In Memory of Carol and Geoff Johnson of Pineapple Place

By Kristi Johnson

Carol and Geoff Johnson Mother became interested in collecting bromeliads at the age of about 50. My brother, father and I had gone to play golf leaving her alone to work in the yard. She decided that the ingrates, AKA her family, could all go to hell and the rest of her life was going to be her own. She became fascinated with the beauty and hearty spirit of survival of the species and the rest is history. Bromeliads became her passion and her reason for living. Because they make more oxygen than any other plant, I attribute her love of bromeliads to her longevity. Most breast cancer survivors rarely live more than 10 or 15 years past the first diagnosis and treatment. Mother made it 37 years. If she had avoided chemotherapy, it would have been longer. Hindsight is 20-20.

Mother's first collecting trip was to Jamaica; the last one was to Honduras shortly after her last mastectomy in 1983. She always wanted to go to Brazil and to Australia, but it was not to be.

Geoff became interested in the plants after moving back to the area in 1976. Mother took him on as a partner, and together they built the business. The first greenhouse was a cypress, flat roof monstrosity that became a hazard after about 8 years. Equipped with a home equity loan, they built the structures that were to outlive them.
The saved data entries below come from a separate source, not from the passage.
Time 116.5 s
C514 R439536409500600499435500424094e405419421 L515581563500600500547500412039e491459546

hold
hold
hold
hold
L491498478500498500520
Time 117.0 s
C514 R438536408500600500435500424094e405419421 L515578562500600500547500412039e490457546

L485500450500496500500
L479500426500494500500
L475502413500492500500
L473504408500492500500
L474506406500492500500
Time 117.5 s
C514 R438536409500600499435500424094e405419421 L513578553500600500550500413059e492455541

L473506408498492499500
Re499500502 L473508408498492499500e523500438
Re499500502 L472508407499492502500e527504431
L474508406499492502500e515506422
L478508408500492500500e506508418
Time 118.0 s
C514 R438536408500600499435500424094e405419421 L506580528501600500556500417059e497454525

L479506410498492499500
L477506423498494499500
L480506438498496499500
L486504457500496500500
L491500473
Mother was the sixth of seven children born to Arthur and Olive Stapleton. She was born August 20, 1918 in Minneapolis. Shortly after her birth the family moved to Ladysmith, Wisconsin, where she was raised. She married a man by the name of Harold Carlson and they had my sister Judy. Harold moved to Alaska to work on the pipeline. He was to send money home and find a place for all of them to live. He never did send any money. Mother had to move to Alaska to divorce him there. She went to work for the Department of War in Alaska to support her and my sister while they waited for the divorce to be final.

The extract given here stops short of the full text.